Monday, March 7, 2011

I Believe We Have a Game Plan

This ordeal has more plot twists than an Agatha Christie mystery. We have been mentally prepping for an in-hospital treatment of Interleukin-2 at the start of next month, under the supposition that the next scans (scheduled for the 29th of this month) will show small (hopefully) disease progression. We'd like to believe the anti-hormone treatment she's been on would have some chance of success, but we know it's small, so we are being somewhat realistic about what comes next. We suspected Kaplan would recommend the Interleukin 2 treatment as it is the last FDA approved treatment available, before pursuing clinical trials.

In the interim, we had also thought we'd be going to the National Cancer Institute this month to have them check Meagan out and see if any of their clinical trials would be applicable. We sorta got shut down/put off  because she is already undergoing treatment, and we THOUGHT she had to wait another 30 days after current treatment completion to even re-contact them.

A call to our research oncology nurse today clarified quite a few things, and may have opened up some other options near-term, as well as affirmed our faith they are looking out for our best interest and that it is really important that you be your own advocate. Meagan called to confirm the next times and days for the scans and follow-up with Kaplan. Then she discussed more with him about the perceived delay with the Cancer Institute and the desire the get a second opinion before starting the Interleukin2 treatment (particularly because we know some of the clinical trials there involve Interleukin 2, after they have done something called Adoptive Cell Therapy (taken your killer T-cells out of your body, multiplied them by the billions, make sure they can target the cancer, and then re-inject them into you after a chemo treatment).

Our clinical research nurse clarified the situation. After our meeting with Kaplan and review of the scan results  - if there is growth - we can in fact go back to the Cancer Institute right away to get their assessment and clinical trial options. Meagan will have completed the anti-hormone treatment, we will have had a recent scan, so they can see us and assess, as long as treatment starts 30 days after the last treatment. Confusing huh? But better - our nurse will call to make the appointments and make sure the latest scan data is there, plus give us a package to take with. They will also set up an appointment with the Cancer Care Alliance doc in Seattle who is running a different melanoma clinical trial that we know she qualifies for. So hopefully after those visits and discussions with 2 other docs (melanoma specialists and their teams) and re-convening with Kaplan by mid-April, we will have some choices and at least the comfort of mind that we are looking at all the viable options. Because one of the viable options is to skip the standard Interleukin 2 treatment and go for the clinical trial that still uses Interleukin 2. It takes a while to grow the cells though, so one of the things we have to make sure of is that we have the time to make that option work (in other words the cancer isn't growing fast). We will pre-clear some things with Kaplan in advance - like if he'd support the Cancer Institute approach first over conventional (we have hints he thinks it is a good option), and that if she qualifies and they want to take out some tumors while there, we'd go ahead, knowing we have right to caucus with Kaplan before final decision.

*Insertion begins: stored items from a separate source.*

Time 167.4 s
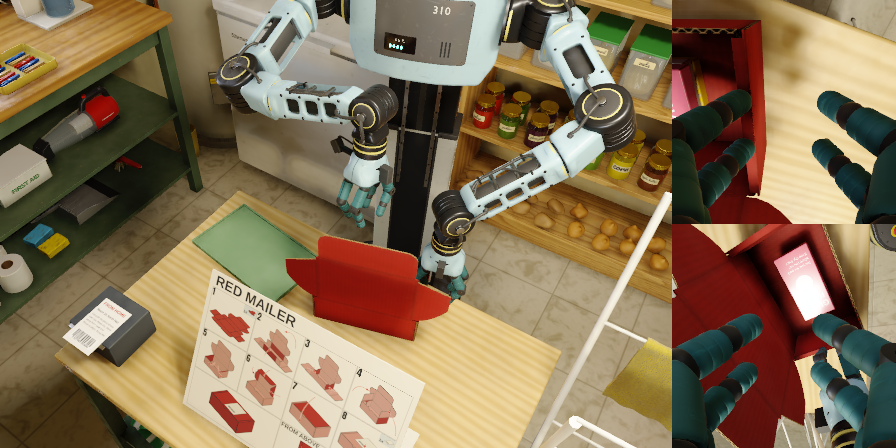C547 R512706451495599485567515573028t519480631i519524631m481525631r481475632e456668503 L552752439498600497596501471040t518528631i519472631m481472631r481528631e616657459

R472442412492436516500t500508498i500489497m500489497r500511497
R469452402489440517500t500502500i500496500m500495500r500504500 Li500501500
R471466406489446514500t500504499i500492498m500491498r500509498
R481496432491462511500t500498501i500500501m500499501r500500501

So lessons learned. Make sure you understand your options. Don't hesitate to talk to your doc or research nurse about questions and issues. Don't hesitate to ask for second opinions. Clarify the process involved in clinical trials and when you are eligible to talk to them versus eligible to get treatment. If you aren't clear after the first discussion, call them again and go over it again.

It does put you on a spin cycle of emotion. In some ways you just want to know what the damn treatment is and go for it. Throwing more options in the ring causes me stress based on uncertainty and not knowing how to plan (logistics, etc.). It's just emotional too, because a life is on the line. But the benefit of course is maybe more efficacious treatment, and maybe fewer rugged treatments she would have to endure (because if she failed on the standard IL-2 she'd definitely do the clinical trial).

So a trip to Bethesda may be in the works after all.